There was no answer. She spun in a circle, still keyed up and shaking, the textbook raised, her gaze skipping over the disgusting smear on the wall. Everything was still. The thing in the top corner had stopped moving.

She let out a shaky breath. There were cold tears on her cheeks, she realized, though she had no memory of shedding them. She looked down at the textbook in her hands and opened it. Written in pencil, the lines of a familiar rhyme looked back up at her:

Mary Hand, Mary Hand, dead and buried under land. She’ll say she wants to be your friend. Do not let her in again!

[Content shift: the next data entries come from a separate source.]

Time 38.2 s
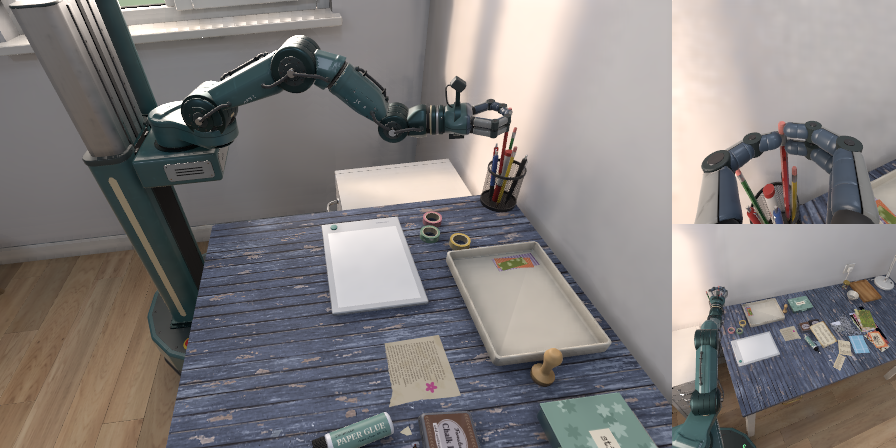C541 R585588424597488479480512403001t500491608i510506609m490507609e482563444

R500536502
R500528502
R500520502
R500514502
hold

She stared at it, her head aching. Her eyes burned. Those two words: Hold still. She wanted to cry again.

She’d met Thomas when she was thirteen. He was sixteen, with big, heavy shoulders, eyes that drooped sleepily, and a curious smell of mothballs. He’d lived on the other side of the block. He’d liked to flirt with her, and she’d loved the attention: tickling, chasing, wrestling. More tickling. He had given her silly nicknames, teased her, made fun of her. She’d played along, breathless, feeling special, singled out among the other girls. He was sixteen!

And then, an afternoon in July: the air hot, the sky high and blistering blue, the two of them in the empty school yard, chasing each other around the playground, abandoned in the summer heat. He’d caught her behind the slide, which was too hot to touch that day, the slide that was so familiar to her with its nonsensical words painted down the side: big slide fun!

Thomas had pinned her to the ground, shoved at her skirt. Hold still, he’d said.